Вообще, докторский состав был удручающе скуден: три фельдшера (одна — пенсионерка), бабушка-хирург, дед-костоправ (бывший травматолог), четыре медсестры без особого опыта, да Аня — ветеринарный врач. Набрав людей, оборудование ФАПа перенесли в здание школы — каменные стены надежнее, да и места больше. Под операционную отвели бывший кабинет физики. Что операционные скоро понадобятся — в этом никто не сомневался.
— Пока нет, — вздохнула Аня. — Осталось по мелочи доделать — герметизацию швов в вытяжке, стерильные полки дособирать… А так, если не придираться, весьма бодрый госпиталь получается. Нам бы еще зубной кабинет организовать… и вообще красота!'
— Это ты так шутишь? — насторожился я.
— Если бы., — она горько усмехнулась. — Сегодня мужичку одному зуб дёргала. Так он мне чуть пальцы не откусил… Какие уж тут шутки… Без нормального обезболивающего — ад.
— А дёргала ты наверное щипцами для вырывания клыков свиньям? — попытался пошутить я, но, увидев её серьезный кивок, только посочувствовал бедолаге-пациенту. — Ох… Бедняга.
— Ну ладно, пойду спать уже, а то вставать скоро, — Аня поднялась из-за стола, потягиваясь. — А ты?
— Тоже засиживаться не стану. — Я закинул в прожорливую голландку пару хороших, сухих поленьев, наблюдая, как вспыхивают языки пламени за слюдяным окошком. Тепло было блаженством.
Кошмары этой ночью мне не снились. Видимо, усталость взяла свое. Но утром, едва я проснулся, позавтракал и сел за руль Зямы, направляясь в клуб за заданиями, они настигли меня. Наяву.
— На седьмую! Быстро!' — скомандовал один из казаков, буквально ворвавшись в кабину, едва я остановился у крыльца управы. Его лицо было напряжено, глаза бегали. За ним втиснулись еще двое, вооруженные до зубов. Едва я подъехал, как сразу же оказался втянут в какой-то мрачный водоворот. По серьезности и нервозности пассажиров стало ясно — случилось что-то очень плохое.
От клуба до седьмой улицы — минут десять неспешным шагом. На машине — пара минут. Поэтому уже очень скоро я затормозил у ничем не примечательного домишки с покосившимся забором и корявой, старой крышей. Таких в селе — большинство.

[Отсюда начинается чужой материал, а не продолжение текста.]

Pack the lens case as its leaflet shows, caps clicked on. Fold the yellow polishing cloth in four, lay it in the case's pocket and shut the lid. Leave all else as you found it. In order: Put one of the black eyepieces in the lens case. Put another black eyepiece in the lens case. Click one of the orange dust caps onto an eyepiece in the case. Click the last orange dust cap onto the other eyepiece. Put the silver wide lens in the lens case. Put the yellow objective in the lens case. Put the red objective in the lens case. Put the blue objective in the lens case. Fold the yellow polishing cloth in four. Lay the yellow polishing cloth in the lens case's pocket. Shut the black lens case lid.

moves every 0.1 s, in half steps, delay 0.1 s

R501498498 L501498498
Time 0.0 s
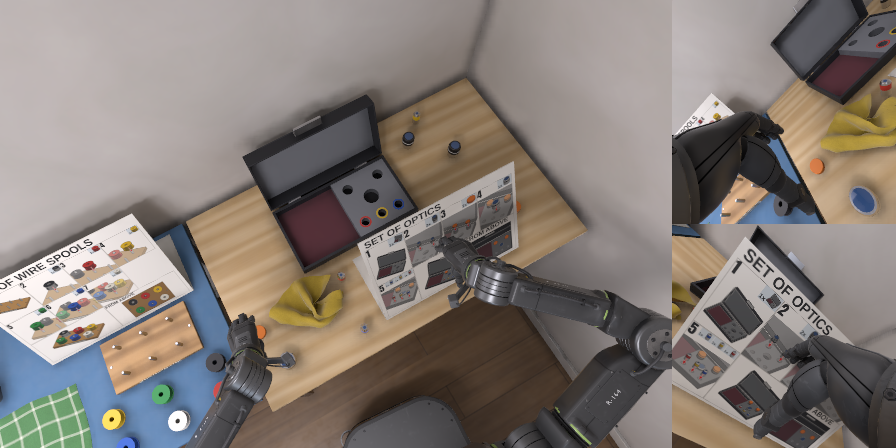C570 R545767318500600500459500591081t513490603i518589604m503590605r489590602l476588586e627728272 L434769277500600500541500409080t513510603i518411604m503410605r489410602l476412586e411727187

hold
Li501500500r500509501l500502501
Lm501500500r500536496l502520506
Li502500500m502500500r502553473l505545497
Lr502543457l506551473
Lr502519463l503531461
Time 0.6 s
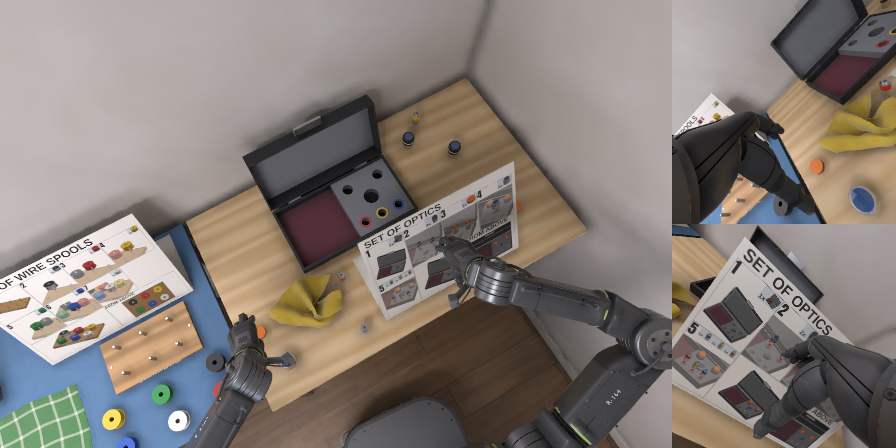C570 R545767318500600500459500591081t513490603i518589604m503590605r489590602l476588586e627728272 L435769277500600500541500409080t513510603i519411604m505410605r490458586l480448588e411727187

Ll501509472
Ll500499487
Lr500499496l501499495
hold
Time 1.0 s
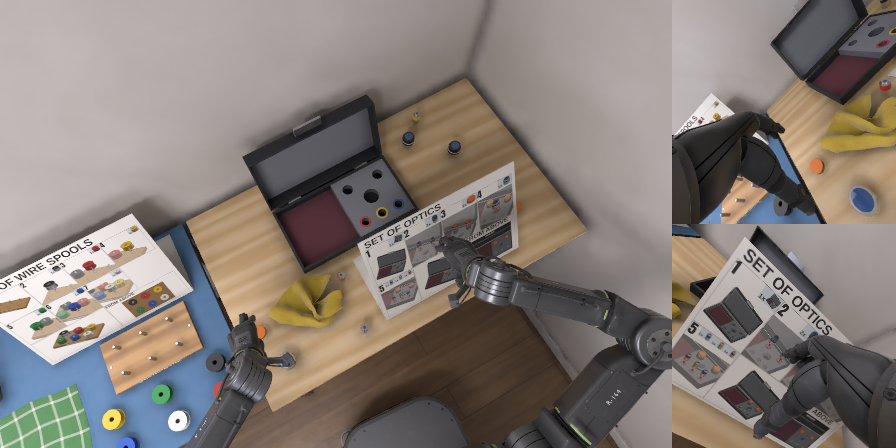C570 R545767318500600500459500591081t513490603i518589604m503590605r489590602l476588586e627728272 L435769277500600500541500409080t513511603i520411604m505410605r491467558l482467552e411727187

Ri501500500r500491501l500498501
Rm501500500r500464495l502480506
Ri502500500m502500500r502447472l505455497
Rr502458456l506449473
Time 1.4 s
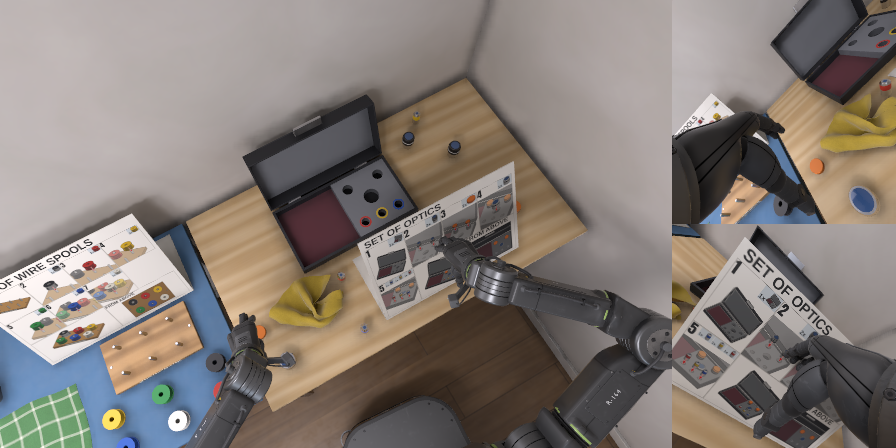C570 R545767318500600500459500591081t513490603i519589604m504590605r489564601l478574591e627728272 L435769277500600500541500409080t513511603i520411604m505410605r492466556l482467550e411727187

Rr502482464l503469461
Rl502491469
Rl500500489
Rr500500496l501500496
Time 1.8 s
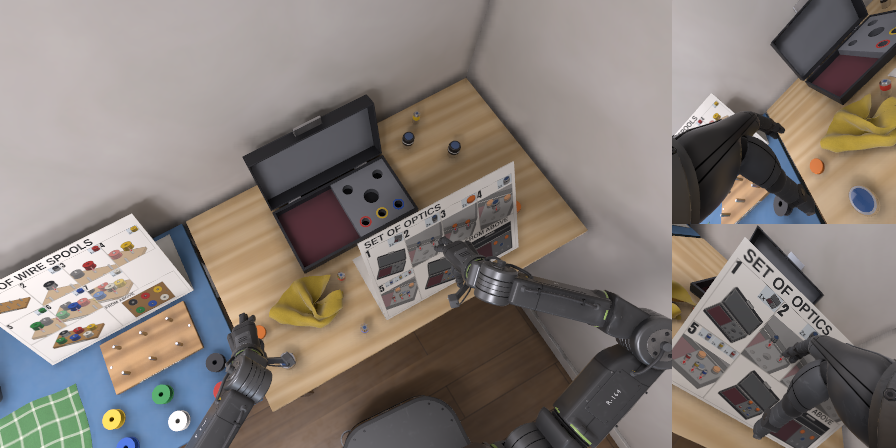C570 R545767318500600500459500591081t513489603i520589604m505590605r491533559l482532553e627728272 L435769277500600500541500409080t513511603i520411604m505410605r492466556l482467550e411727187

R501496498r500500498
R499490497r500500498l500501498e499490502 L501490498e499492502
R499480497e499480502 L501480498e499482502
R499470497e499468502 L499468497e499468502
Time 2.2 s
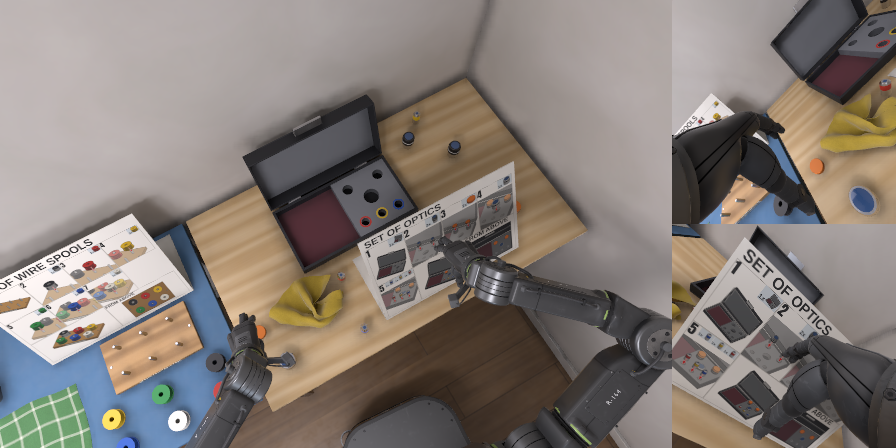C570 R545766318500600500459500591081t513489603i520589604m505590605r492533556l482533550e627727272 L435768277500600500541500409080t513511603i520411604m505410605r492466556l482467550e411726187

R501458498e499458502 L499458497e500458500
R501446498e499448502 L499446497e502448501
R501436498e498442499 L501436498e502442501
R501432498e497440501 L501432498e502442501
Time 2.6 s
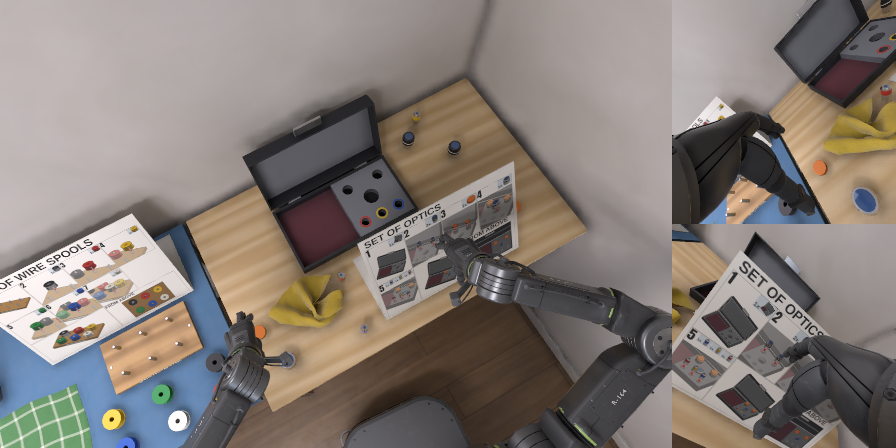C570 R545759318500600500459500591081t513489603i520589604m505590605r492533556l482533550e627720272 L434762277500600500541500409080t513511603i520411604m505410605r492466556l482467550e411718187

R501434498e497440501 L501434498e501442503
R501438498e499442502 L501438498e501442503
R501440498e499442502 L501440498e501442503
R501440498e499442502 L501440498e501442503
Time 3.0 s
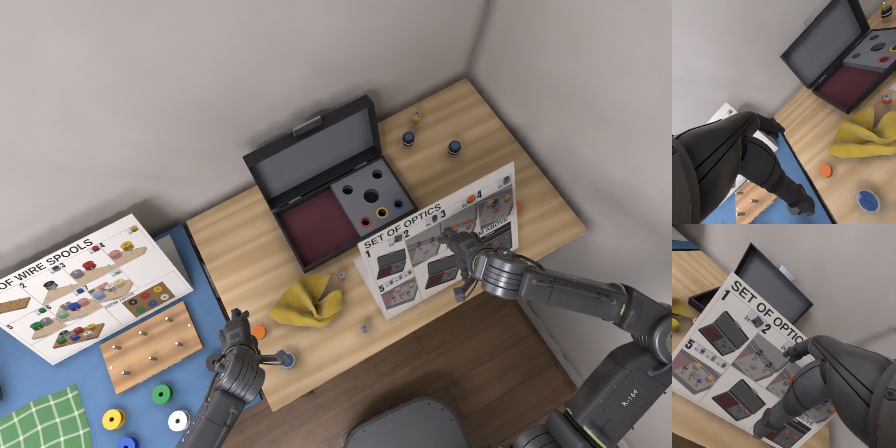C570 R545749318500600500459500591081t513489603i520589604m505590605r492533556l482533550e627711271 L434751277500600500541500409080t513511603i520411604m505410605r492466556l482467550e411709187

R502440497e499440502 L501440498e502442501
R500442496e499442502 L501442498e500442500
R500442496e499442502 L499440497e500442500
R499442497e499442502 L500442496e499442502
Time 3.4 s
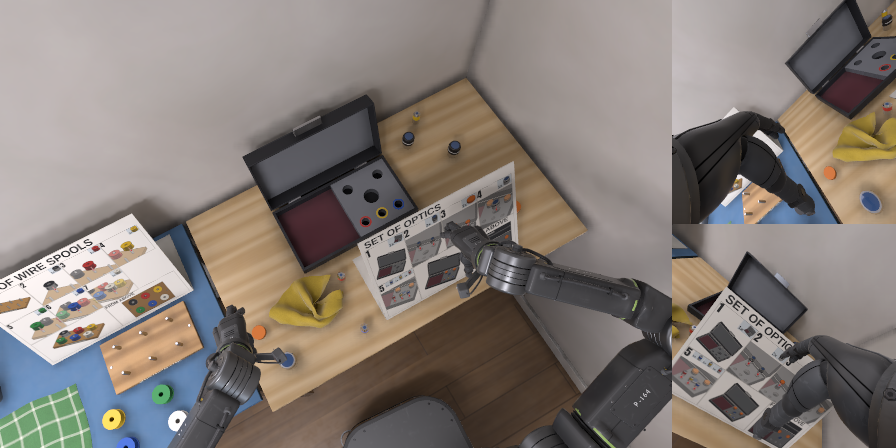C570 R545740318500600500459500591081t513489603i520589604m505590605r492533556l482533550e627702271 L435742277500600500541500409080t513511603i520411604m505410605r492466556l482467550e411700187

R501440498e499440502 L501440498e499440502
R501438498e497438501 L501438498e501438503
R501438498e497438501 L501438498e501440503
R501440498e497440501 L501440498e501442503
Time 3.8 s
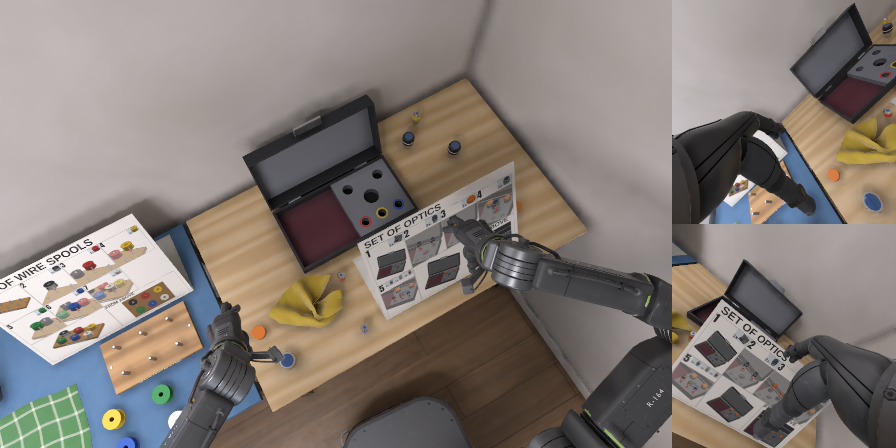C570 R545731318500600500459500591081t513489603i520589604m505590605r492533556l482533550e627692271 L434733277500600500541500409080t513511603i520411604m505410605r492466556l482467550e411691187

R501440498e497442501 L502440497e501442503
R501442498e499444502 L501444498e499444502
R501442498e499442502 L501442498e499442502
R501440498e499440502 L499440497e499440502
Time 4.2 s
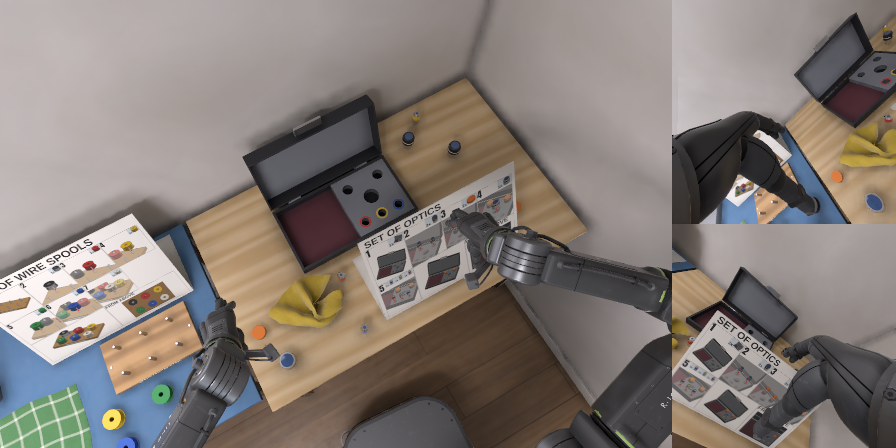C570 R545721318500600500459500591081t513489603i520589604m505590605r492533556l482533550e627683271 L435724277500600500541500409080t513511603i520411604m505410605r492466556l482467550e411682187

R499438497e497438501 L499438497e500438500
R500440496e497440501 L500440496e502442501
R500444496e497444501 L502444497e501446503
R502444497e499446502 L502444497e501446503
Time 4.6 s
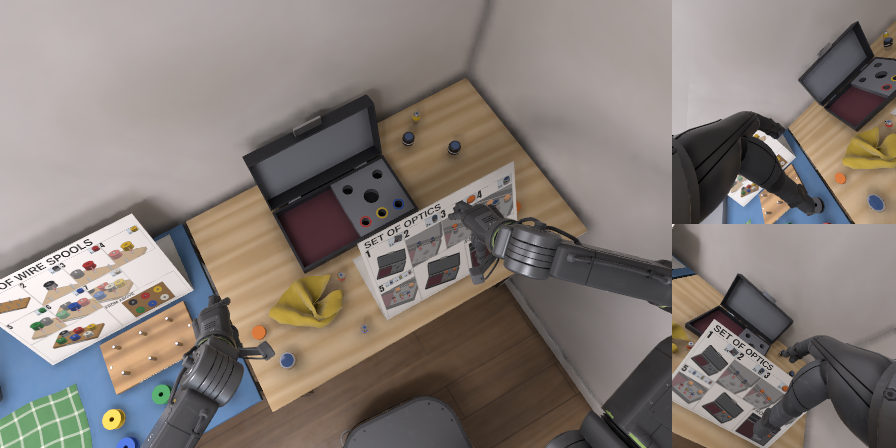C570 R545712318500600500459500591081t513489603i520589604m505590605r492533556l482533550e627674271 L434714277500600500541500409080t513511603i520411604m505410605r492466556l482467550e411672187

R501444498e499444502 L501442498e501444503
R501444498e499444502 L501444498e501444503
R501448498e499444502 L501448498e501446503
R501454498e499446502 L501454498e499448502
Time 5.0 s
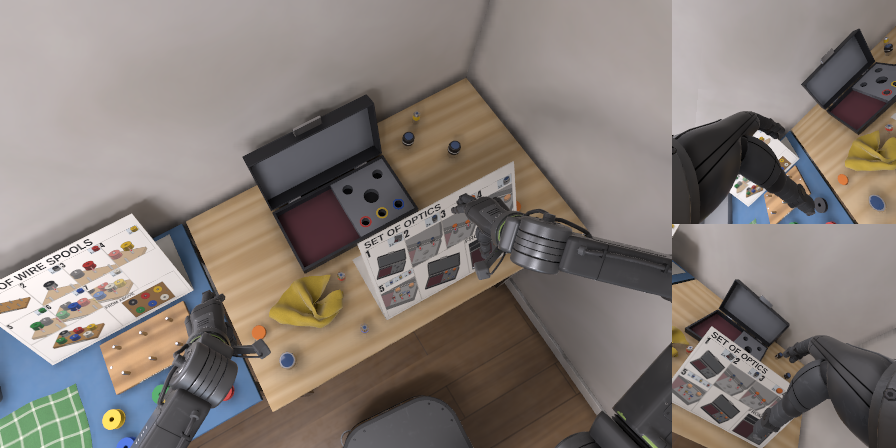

Мужики молча высыпали из машины и, не говоря ни слова, направились к калитке, которая висела на одной петле. Я, заглушив мотор и машинально проверив, на месте ли револьвер за поясом, двинулся следом. Лучше бы я этого не делал.
Прямо у входа, возле сорванной с петель калитки, в луже запекшейся, почти черной крови, лежал он. Человек-Обезьяна. Точно он. Его отделенная от тела голова лежала чуть в стороне, смотря на меня широко открытыми, остекленевшими глазами. Рот был искривлен в немом крике.